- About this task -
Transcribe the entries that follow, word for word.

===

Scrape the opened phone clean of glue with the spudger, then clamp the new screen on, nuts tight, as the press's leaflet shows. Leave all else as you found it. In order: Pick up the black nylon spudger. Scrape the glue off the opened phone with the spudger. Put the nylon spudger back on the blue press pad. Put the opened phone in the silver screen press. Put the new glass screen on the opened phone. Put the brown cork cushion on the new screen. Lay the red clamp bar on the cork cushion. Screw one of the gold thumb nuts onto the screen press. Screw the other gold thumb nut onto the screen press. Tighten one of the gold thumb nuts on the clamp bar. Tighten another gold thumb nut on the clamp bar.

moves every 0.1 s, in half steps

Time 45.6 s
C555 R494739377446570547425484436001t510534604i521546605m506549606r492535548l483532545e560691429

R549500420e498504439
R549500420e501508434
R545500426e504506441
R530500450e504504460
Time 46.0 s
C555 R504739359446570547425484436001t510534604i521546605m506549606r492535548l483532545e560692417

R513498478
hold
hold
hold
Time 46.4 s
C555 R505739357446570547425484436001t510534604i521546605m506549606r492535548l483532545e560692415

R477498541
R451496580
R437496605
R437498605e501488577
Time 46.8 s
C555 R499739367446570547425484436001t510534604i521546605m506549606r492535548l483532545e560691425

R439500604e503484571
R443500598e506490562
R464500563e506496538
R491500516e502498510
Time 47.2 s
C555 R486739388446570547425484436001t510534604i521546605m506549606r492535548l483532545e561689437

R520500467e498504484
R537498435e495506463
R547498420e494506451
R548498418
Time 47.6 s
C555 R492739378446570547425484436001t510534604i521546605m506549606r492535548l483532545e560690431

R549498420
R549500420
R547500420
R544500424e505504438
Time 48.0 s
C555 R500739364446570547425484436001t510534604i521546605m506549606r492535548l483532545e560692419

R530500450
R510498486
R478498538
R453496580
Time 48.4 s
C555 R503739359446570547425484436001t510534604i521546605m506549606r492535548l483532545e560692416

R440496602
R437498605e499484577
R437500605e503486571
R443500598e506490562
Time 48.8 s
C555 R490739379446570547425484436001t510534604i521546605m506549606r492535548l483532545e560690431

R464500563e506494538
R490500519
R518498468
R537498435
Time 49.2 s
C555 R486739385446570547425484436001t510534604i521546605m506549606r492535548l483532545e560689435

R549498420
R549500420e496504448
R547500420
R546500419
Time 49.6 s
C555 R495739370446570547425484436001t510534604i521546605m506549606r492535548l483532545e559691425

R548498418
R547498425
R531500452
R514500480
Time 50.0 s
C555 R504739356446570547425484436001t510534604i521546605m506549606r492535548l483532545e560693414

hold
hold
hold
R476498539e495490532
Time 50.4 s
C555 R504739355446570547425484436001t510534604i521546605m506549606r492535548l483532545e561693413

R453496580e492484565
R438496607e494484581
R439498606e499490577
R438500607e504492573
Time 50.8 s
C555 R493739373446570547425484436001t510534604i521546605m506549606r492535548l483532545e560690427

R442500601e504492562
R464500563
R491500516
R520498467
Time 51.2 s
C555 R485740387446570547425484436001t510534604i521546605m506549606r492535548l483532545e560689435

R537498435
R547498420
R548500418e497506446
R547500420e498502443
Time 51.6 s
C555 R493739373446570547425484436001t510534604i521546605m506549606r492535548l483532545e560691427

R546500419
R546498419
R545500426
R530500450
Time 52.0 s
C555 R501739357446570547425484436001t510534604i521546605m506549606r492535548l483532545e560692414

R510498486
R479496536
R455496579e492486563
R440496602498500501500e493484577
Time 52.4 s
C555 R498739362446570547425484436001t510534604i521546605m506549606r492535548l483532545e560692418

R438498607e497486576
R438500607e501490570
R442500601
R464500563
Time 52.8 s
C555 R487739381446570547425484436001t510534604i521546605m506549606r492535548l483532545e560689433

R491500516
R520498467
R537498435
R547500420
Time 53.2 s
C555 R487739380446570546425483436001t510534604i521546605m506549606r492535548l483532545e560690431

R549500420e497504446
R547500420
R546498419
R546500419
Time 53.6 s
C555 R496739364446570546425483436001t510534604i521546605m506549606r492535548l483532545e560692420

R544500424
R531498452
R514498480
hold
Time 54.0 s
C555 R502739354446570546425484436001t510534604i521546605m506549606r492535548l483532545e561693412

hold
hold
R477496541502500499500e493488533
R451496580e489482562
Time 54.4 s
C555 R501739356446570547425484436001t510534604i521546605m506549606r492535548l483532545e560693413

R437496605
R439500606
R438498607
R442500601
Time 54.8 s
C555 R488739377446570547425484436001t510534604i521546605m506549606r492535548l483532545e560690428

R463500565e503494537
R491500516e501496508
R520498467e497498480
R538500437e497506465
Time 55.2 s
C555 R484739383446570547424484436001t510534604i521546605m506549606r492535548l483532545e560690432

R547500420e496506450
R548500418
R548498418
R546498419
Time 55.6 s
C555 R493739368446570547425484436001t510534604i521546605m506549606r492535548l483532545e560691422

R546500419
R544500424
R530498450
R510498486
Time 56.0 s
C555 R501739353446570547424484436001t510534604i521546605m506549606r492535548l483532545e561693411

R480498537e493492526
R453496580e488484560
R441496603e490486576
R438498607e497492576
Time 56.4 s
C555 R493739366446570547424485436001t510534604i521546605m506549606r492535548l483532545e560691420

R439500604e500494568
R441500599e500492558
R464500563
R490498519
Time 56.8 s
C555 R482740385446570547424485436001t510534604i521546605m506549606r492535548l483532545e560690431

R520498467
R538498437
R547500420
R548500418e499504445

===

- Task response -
Scrape the opened phone clean of glue with the spudger, then clamp the new screen on, nuts tight, as the press's leaflet shows. Leave all else as you found it. In order: Pick up the black nylon spudger. Scrape the glue off the opened phone with the spudger. Put the nylon spudger back on the blue press pad. Put the opened phone in the silver screen press. Put the new glass screen on the opened phone. Put the brown cork cushion on the new screen. Lay the red clamp bar on the cork cushion. Screw one of the gold thumb nuts onto the screen press. Screw the other gold thumb nut onto the screen press. Tighten one of the gold thumb nuts on the clamp bar. Tighten another gold thumb nut on the clamp bar.

moves every 0.1 s, in half steps

Time 45.6 s
C555 R494739377446570547425484436001t510534604i521546605m506549606r492535548l483532545e560691429

R549500420e498504439
R549500420e501508434
R545500426e504506441
R530500450e504504460
Time 46.0 s
C555 R504739359446570547425484436001t510534604i521546605m506549606r492535548l483532545e560692417

R513498478
hold
hold
hold
Time 46.4 s
C555 R505739357446570547425484436001t510534604i521546605m506549606r492535548l483532545e560692415

R477498541
R451496580
R437496605
R437498605e501488577
Time 46.8 s
C555 R499739367446570547425484436001t510534604i521546605m506549606r492535548l483532545e560691425

R439500604e503484571
R443500598e506490562
R464500563e506496538
R491500516e502498510
Time 47.2 s
C555 R486739388446570547425484436001t510534604i521546605m506549606r492535548l483532545e561689437

R520500467e498504484
R537498435e495506463
R547498420e494506451
R548498418
Time 47.6 s
C555 R492739378446570547425484436001t510534604i521546605m506549606r492535548l483532545e560690431

R549498420
R549500420
R547500420
R544500424e505504438
Time 48.0 s
C555 R500739364446570547425484436001t510534604i521546605m506549606r492535548l483532545e560692419

R530500450
R510498486
R478498538
R453496580
Time 48.4 s
C555 R503739359446570547425484436001t510534604i521546605m506549606r492535548l483532545e560692416

R440496602
R437498605e499484577
R437500605e503486571
R443500598e506490562
Time 48.8 s
C555 R490739379446570547425484436001t510534604i521546605m506549606r492535548l483532545e560690431

R464500563e506494538
R490500519
R518498468
R537498435
Time 49.2 s
C555 R486739385446570547425484436001t510534604i521546605m506549606r492535548l483532545e560689435

R549498420
R549500420e496504448
R547500420
R546500419
Time 49.6 s
C555 R495739370446570547425484436001t510534604i521546605m506549606r492535548l483532545e559691425

R548498418
R547498425
R531500452
R514500480
Time 50.0 s
C555 R504739356446570547425484436001t510534604i521546605m506549606r492535548l483532545e560693414

hold
hold
hold
R476498539e495490532
Time 50.4 s
C555 R504739355446570547425484436001t510534604i521546605m506549606r492535548l483532545e561693413

R453496580e492484565
R438496607e494484581
R439498606e499490577
R438500607e504492573
Time 50.8 s
C555 R493739373446570547425484436001t510534604i521546605m506549606r492535548l483532545e560690427

R442500601e504492562
R464500563
R491500516
R520498467
Time 51.2 s
C555 R485740387446570547425484436001t510534604i521546605m506549606r492535548l483532545e560689435

R537498435
R547498420
R548500418e497506446
R547500420e498502443
Time 51.6 s
C555 R493739373446570547425484436001t510534604i521546605m506549606r492535548l483532545e560691427

R546500419
R546498419
R545500426
R530500450
Time 52.0 s
C555 R501739357446570547425484436001t510534604i521546605m506549606r492535548l483532545e560692414

R510498486
R479496536
R455496579e492486563
R440496602498500501500e493484577
Time 52.4 s
C555 R498739362446570547425484436001t510534604i521546605m506549606r492535548l483532545e560692418

R438498607e497486576
R438500607e501490570
R442500601
R464500563
Time 52.8 s
C555 R487739381446570547425484436001t510534604i521546605m506549606r492535548l483532545e560689433

R491500516
R520498467
R537498435
R547500420
Time 53.2 s
C555 R487739380446570546425483436001t510534604i521546605m506549606r492535548l483532545e560690431

R549500420e497504446
R547500420
R546498419
R546500419
Time 53.6 s
C555 R496739364446570546425483436001t510534604i521546605m506549606r492535548l483532545e560692420

R544500424
R531498452
R514498480
hold
Time 54.0 s
C555 R502739354446570546425484436001t510534604i521546605m506549606r492535548l483532545e561693412

hold
hold
R477496541502500499500e493488533
R451496580e489482562
Time 54.4 s
C555 R501739356446570547425484436001t510534604i521546605m506549606r492535548l483532545e560693413

R437496605
R439500606
R438498607
R442500601
Time 54.8 s
C555 R488739377446570547425484436001t510534604i521546605m506549606r492535548l483532545e560690428

R463500565e503494537
R491500516e501496508
R520498467e497498480
R538500437e497506465
Time 55.2 s
C555 R484739383446570547424484436001t510534604i521546605m506549606r492535548l483532545e560690432

R547500420e496506450
R548500418
R548498418
R546498419
Time 55.6 s
C555 R493739368446570547425484436001t510534604i521546605m506549606r492535548l483532545e560691422

R546500419
R544500424
R530498450
R510498486
Time 56.0 s
C555 R501739353446570547424484436001t510534604i521546605m506549606r492535548l483532545e561693411

R480498537e493492526
R453496580e488484560
R441496603e490486576
R438498607e497492576
Time 56.4 s
C555 R493739366446570547424485436001t510534604i521546605m506549606r492535548l483532545e560691420

R439500604e500494568
R441500599e500492558
R464500563
R490498519
Time 56.8 s
C555 R482740385446570547424485436001t510534604i521546605m506549606r492535548l483532545e560690431

R520498467
R538498437
R547500420
R548500418e499504445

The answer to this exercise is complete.